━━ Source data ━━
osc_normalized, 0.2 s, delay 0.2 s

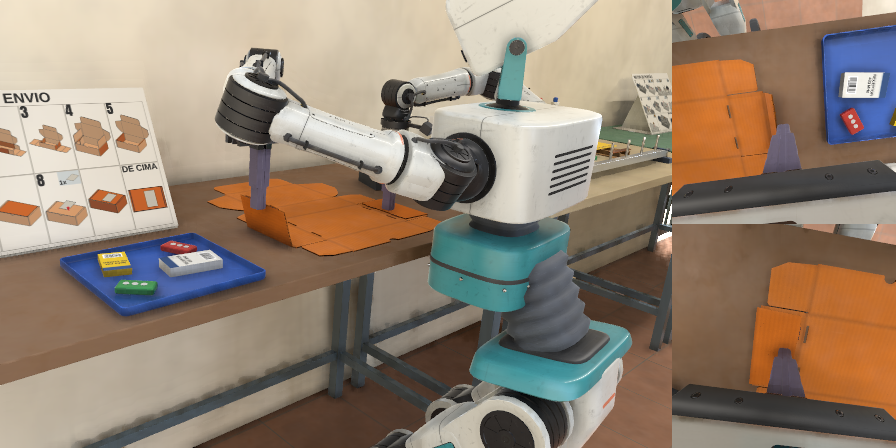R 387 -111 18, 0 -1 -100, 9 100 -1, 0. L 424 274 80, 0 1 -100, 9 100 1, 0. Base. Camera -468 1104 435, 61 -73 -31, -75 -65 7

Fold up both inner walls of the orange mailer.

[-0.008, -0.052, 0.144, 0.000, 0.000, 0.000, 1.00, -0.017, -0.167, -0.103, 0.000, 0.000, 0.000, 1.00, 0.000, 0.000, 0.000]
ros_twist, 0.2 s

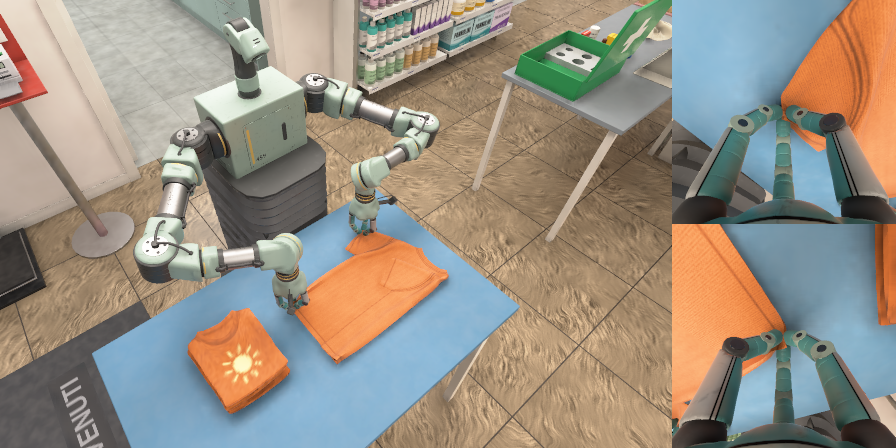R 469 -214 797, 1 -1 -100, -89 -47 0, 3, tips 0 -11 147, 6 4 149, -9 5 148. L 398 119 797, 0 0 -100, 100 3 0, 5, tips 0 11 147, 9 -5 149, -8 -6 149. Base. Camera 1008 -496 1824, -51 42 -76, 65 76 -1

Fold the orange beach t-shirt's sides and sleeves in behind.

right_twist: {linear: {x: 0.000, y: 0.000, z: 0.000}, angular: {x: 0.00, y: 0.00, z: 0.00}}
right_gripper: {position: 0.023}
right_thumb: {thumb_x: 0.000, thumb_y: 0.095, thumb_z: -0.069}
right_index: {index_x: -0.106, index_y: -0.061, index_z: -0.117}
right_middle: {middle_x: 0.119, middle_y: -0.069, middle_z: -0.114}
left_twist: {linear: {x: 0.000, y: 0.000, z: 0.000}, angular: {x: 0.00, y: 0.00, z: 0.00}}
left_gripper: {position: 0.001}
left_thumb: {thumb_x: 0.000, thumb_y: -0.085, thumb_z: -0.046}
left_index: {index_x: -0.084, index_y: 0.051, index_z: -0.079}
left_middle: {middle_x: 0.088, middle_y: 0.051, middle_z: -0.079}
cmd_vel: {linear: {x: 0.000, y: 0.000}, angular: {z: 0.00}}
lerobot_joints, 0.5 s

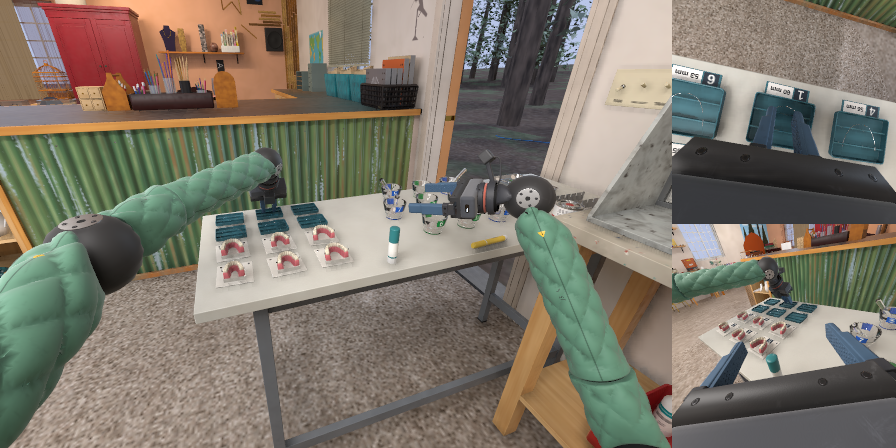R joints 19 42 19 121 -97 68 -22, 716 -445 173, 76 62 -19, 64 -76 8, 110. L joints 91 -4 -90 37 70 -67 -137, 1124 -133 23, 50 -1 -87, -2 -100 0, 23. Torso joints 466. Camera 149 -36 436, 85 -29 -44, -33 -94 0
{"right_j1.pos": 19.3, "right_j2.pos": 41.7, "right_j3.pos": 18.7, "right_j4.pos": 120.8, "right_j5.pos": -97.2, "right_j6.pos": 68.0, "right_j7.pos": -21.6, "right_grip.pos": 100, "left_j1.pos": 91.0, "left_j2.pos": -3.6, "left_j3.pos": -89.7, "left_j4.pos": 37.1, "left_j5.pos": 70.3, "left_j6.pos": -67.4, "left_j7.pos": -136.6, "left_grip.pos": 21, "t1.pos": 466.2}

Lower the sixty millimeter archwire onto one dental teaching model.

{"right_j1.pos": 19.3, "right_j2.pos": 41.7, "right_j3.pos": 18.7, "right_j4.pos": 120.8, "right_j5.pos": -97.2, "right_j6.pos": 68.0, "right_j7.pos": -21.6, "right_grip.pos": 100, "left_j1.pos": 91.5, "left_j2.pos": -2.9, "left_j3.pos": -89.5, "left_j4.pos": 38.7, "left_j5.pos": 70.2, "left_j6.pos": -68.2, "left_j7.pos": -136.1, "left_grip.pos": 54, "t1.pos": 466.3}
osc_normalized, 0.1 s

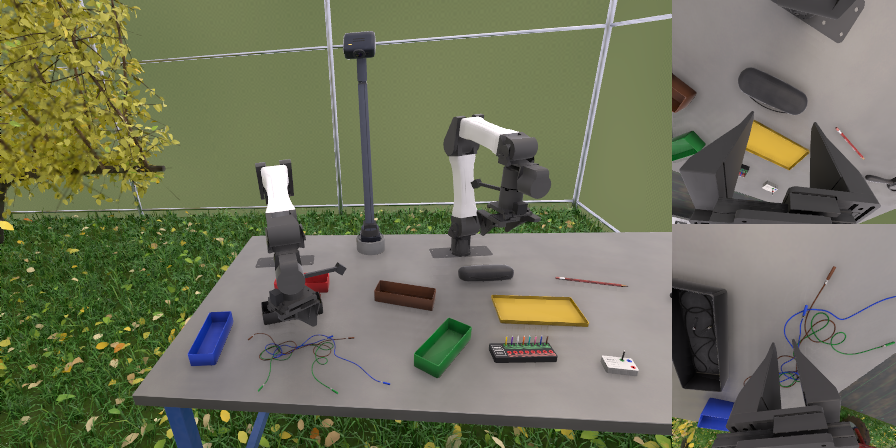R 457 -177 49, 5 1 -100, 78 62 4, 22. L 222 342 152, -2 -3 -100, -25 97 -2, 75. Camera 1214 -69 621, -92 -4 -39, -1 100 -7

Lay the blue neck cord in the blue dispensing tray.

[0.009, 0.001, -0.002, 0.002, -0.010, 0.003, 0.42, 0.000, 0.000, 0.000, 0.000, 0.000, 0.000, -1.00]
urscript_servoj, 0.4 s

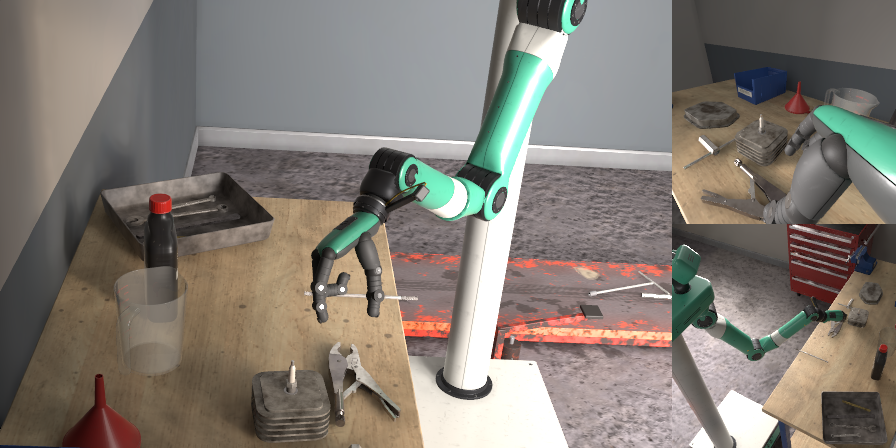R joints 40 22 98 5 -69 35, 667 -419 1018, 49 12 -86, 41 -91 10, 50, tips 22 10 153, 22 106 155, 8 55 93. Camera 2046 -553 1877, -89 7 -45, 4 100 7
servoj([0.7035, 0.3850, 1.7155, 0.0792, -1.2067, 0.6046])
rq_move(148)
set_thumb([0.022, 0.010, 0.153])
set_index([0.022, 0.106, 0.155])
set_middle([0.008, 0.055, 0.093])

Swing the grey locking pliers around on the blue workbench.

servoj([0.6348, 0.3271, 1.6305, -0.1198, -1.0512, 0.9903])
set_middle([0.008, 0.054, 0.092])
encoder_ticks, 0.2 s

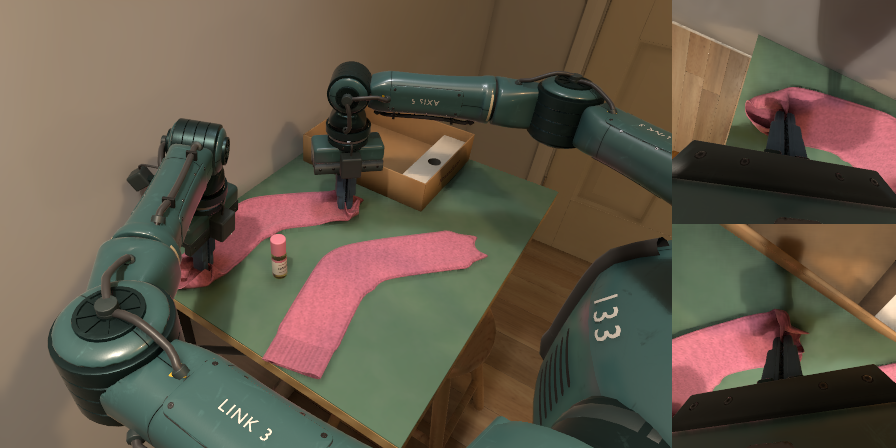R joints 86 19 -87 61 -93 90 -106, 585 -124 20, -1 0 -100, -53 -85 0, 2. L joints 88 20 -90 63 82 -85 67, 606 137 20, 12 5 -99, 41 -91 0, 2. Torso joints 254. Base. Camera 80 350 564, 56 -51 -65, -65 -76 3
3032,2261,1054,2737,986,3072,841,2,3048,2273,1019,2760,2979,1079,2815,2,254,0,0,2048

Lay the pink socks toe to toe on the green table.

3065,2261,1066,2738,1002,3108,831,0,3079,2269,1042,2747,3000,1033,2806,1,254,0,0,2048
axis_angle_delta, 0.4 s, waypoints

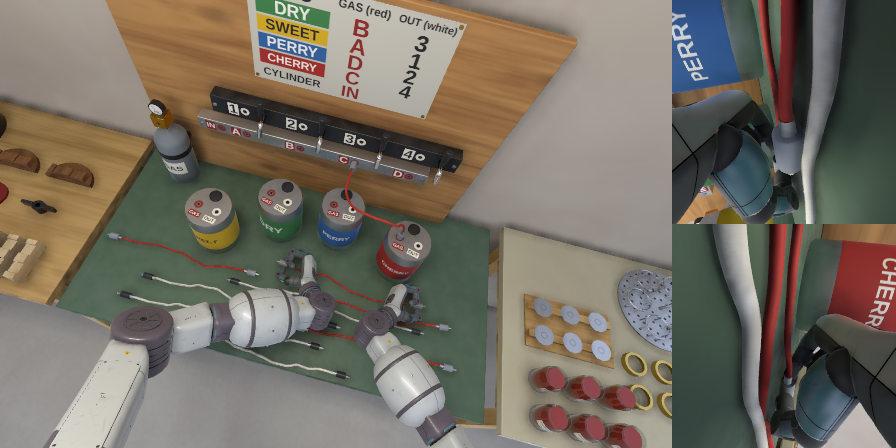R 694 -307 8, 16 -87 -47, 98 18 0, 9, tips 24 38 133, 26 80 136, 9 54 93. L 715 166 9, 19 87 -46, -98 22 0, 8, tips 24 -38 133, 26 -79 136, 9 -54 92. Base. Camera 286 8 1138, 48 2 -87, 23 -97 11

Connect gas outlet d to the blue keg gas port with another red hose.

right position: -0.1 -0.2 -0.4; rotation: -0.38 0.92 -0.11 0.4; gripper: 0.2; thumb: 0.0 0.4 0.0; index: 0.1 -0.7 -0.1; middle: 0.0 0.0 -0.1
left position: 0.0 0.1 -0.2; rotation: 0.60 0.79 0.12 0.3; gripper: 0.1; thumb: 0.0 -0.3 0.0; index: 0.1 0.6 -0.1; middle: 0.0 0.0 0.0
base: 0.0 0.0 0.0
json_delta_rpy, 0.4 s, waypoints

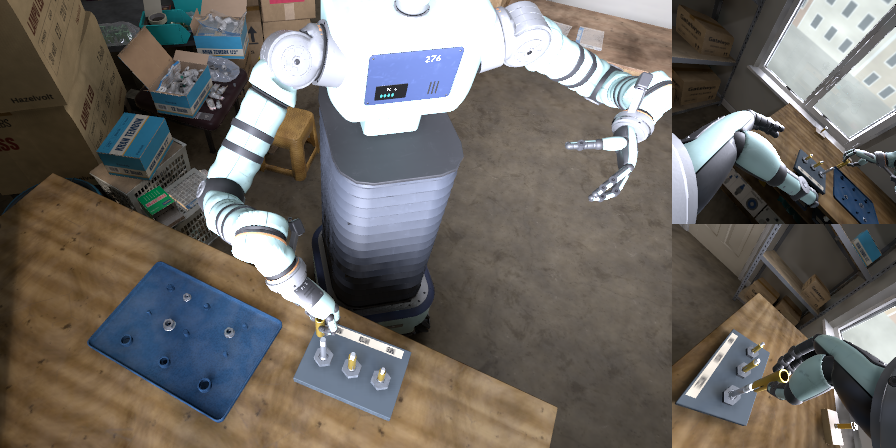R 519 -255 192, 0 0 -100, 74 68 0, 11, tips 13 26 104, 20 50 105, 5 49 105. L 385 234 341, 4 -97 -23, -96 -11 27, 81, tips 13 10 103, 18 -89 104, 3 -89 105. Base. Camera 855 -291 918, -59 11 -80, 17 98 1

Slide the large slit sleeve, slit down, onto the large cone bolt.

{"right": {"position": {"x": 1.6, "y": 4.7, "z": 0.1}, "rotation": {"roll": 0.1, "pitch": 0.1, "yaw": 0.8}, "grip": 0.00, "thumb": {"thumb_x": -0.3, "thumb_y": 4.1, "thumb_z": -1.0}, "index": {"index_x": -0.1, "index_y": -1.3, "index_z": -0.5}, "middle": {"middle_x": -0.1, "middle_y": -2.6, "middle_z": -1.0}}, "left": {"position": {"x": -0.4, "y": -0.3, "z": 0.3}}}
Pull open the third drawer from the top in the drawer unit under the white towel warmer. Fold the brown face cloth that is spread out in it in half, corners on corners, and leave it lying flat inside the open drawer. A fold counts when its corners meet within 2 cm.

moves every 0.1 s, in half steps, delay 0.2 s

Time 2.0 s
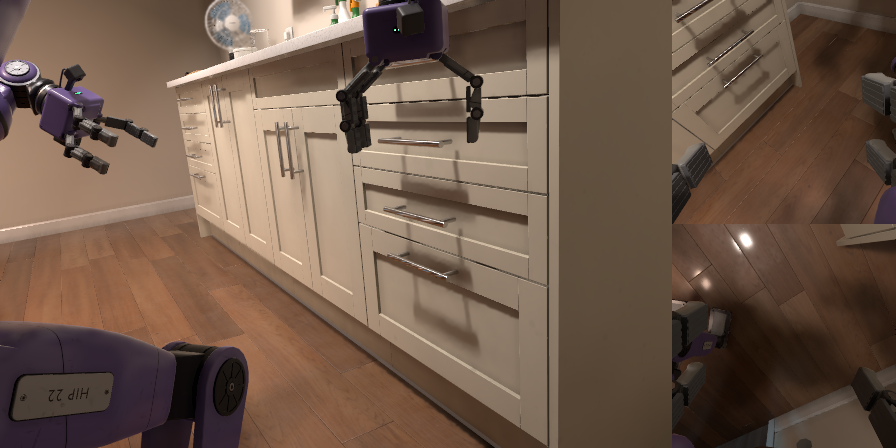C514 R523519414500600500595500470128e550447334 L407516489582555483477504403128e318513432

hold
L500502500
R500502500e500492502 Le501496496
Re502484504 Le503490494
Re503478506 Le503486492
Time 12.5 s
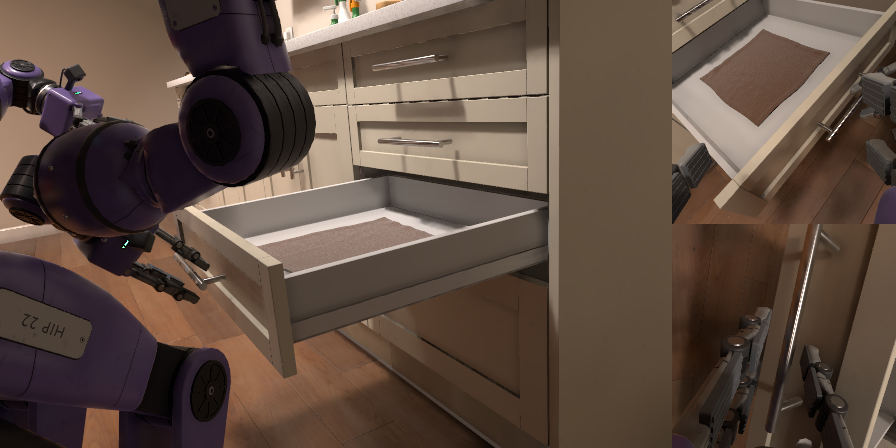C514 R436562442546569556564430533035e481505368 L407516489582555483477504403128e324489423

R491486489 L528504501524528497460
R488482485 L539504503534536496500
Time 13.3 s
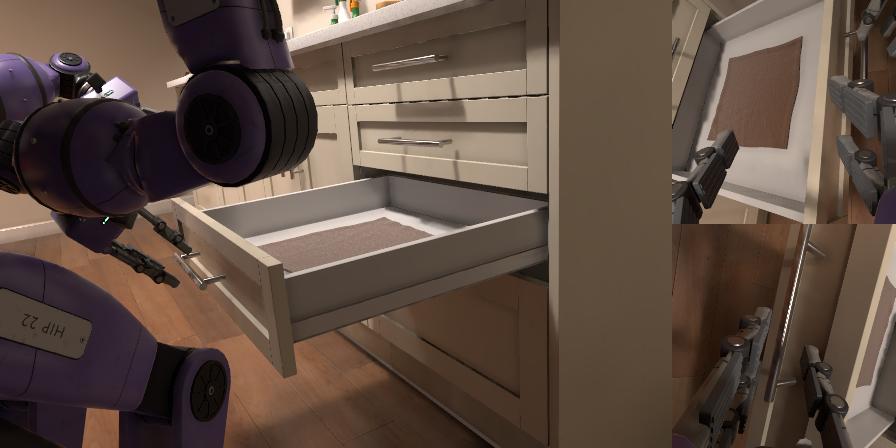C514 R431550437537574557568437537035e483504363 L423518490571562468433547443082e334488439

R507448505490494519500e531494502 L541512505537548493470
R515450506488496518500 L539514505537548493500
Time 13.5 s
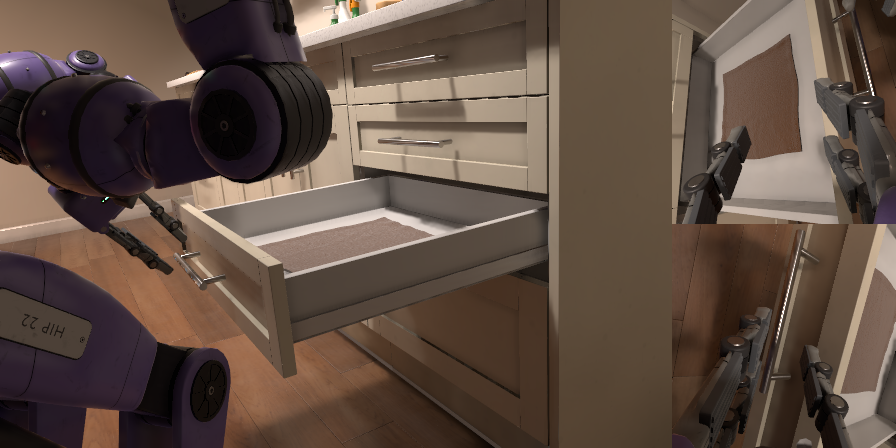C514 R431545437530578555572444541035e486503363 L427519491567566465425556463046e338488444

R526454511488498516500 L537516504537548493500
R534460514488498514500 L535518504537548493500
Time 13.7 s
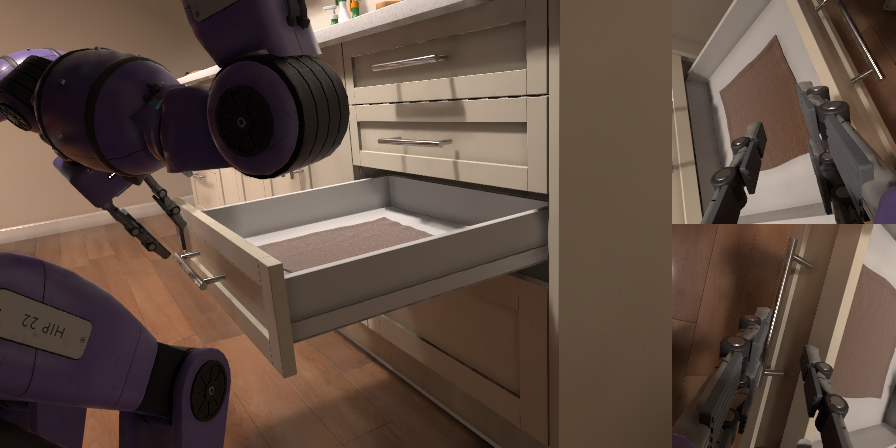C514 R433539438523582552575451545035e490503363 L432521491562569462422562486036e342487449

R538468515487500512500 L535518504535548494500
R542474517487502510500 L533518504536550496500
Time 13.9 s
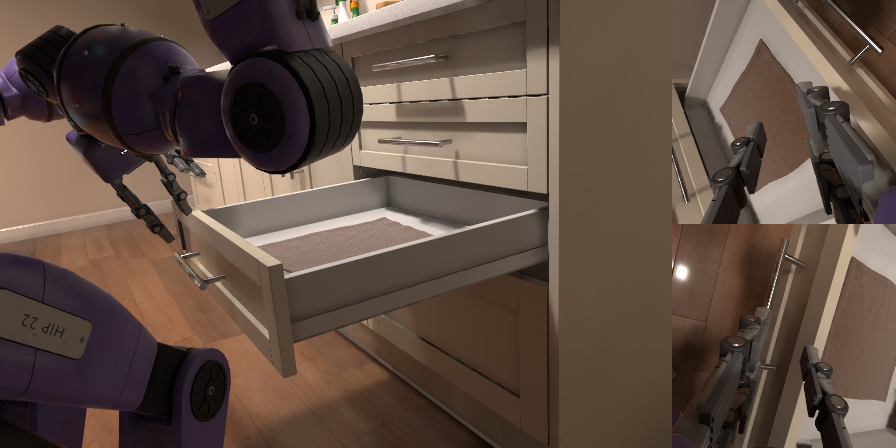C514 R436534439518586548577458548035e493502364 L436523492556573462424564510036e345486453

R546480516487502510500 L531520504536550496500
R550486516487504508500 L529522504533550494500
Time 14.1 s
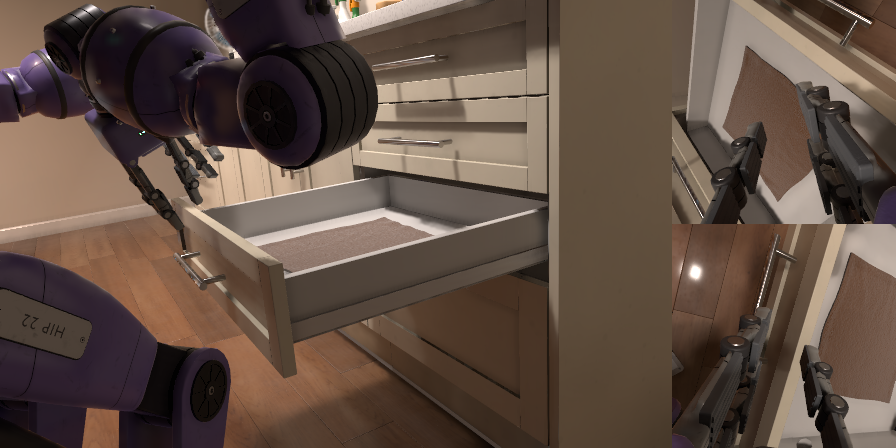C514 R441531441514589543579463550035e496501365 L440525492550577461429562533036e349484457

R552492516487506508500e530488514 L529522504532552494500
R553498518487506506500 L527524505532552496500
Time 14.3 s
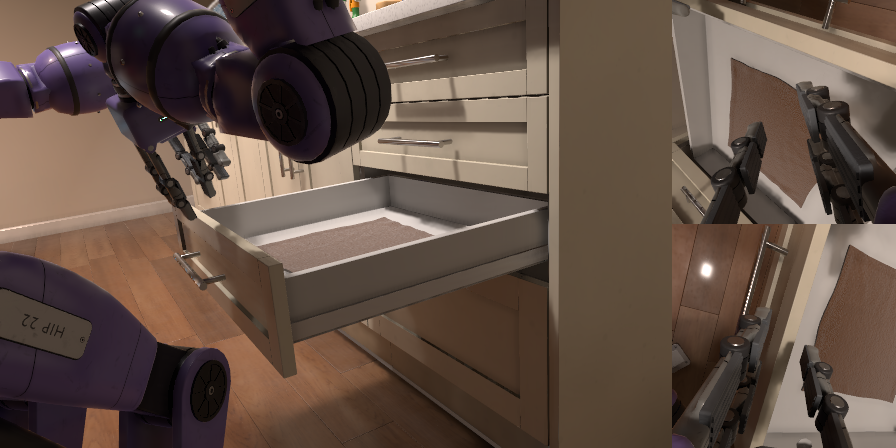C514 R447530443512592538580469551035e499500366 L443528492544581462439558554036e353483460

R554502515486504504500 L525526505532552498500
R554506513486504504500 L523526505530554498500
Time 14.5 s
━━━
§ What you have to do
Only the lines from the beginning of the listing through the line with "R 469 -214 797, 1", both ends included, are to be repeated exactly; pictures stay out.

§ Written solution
osc_normalized, 0.2 s, delay 0.2 s

R 387 -111 18, 0 -1 -100, 9 100 -1, 0. L 424 274 80, 0 1 -100, 9 100 1, 0. Base. Camera -468 1104 435, 61 -73 -31, -75 -65 7

Fold up both inner walls of the orange mailer.

[-0.008, -0.052, 0.144, 0.000, 0.000, 0.000, 1.00, -0.017, -0.167, -0.103, 0.000, 0.000, 0.000, 1.00, 0.000, 0.000, 0.000]
ros_twist, 0.2 s

R 469 -214 797, 1 -1 -100, -89 -47 0, 3, tips 0 -11 147, 6 4 149, -9 5 148. L 398 119 797, 0 0 -100, 100 3 0, 5, tips 0 11 147, 9 -5 149, -8 -6 149. Base. Camera 1008 -496 1824, -51 42 -76, 65 76 -1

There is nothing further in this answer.